3- Mesaj taşıyan Droid doğru kişinin eline geçiyor, o kişi mesajı iletmek için elinden geleni yapıyor ve bunu yaparken bulunduğu yerdeki köklerini yitirmek/terk etmek zorunda kalıyor. Sonunda da zaten önemli biri olduğu ve olayları değiştirme gücü olduğu ortaya çıkıyor. (IV’de Luke, VII’de Rey)
4- İnzivaya çekilmiş Jedi ustası aranıyor ve bulunuyor. (I’de Qui-Gon Jinn, V’te Yoda, VII’de Luke Skywalker)
5- Savaşın gidişatını değiştirebilecek çok iyi bir pilota denk geliniyor. (I’de Anakin, IV’de Han Solo, VII’de Rey ve Poe)
6- Baba ile oğul karşı karşıya kalıyor ve oğul babanın ölümüne sebebiyet veriyor. (VI’da Luke-Anakin, VII’de Kylo Ren-Han Solo)
7- Öfkeli ergen kontrolünü kaybedip karanlık tarafa meylediyor. (II ve III’de Anakin, VII’de Kylo Ren)
8- Kahraman pilotlar güvenlik kalkanı olan dev bir gemiyi yok ederek savaşı geçici de olsa durduruyor. (I, IV ve VII)
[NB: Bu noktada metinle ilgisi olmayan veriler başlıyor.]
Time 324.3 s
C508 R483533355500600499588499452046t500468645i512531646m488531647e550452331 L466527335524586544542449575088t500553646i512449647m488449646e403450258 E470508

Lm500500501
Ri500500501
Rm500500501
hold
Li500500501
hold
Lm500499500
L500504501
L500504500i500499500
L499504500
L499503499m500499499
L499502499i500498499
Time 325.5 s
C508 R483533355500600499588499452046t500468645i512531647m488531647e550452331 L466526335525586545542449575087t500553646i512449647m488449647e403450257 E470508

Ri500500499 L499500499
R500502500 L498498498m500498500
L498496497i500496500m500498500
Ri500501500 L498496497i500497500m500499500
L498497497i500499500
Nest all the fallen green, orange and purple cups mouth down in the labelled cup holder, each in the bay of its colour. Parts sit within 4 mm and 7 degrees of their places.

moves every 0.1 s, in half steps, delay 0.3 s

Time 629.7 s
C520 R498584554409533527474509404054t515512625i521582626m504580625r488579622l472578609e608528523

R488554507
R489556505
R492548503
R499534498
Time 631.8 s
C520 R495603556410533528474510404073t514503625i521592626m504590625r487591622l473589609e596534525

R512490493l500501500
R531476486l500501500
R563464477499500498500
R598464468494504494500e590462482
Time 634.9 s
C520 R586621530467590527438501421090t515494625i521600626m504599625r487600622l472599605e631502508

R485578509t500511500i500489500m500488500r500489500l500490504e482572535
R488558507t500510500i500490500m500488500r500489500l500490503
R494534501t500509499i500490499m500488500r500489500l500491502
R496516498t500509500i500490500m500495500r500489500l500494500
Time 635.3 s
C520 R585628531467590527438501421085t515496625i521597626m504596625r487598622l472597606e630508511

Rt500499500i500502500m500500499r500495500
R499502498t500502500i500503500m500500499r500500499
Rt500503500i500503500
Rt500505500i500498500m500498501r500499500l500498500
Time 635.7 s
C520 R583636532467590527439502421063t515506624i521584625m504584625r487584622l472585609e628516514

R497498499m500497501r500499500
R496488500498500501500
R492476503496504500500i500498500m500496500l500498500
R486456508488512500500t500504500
9- Barda plan yapılırken “ben katılmam” diyen bencil karakter kendi işini halledince ekipten ayrılıyor ancak sonra vicdanına yenilip dönerek kilit rol oynuyor. (IV’de Han Solo, VII’de Finn)
10- Güçlü kadın karaktere ilk görüşte tutulan adam üzerinden romantizm yaratılıyor. (IV’te Leila-Han Solo, VII’de Rey-Finn)
İlk izleyişte kayda değer bulduğum on benzerlik bu şekilde. Düşündükçe kim bilir daha neler çıkar. Yine de bunları taklit olarak değil, aslına saygıyı korurken yeni nesle Star Wars heyecanı yaşatma çabası olarak görmekteyim. Bu nedenle VII’nin yapmaya çalıştıkları anlaşılabilir ve işinin VIII ve IX ile karşılaştırıldığında nispeten kolay olduğu savunulabilir. Asıl önemli olan bundan sonraki filmlerde ne anlatılacağı ve özlemini gideren seyircinin yeni karakterleri önemseyip önemsemeyeceği.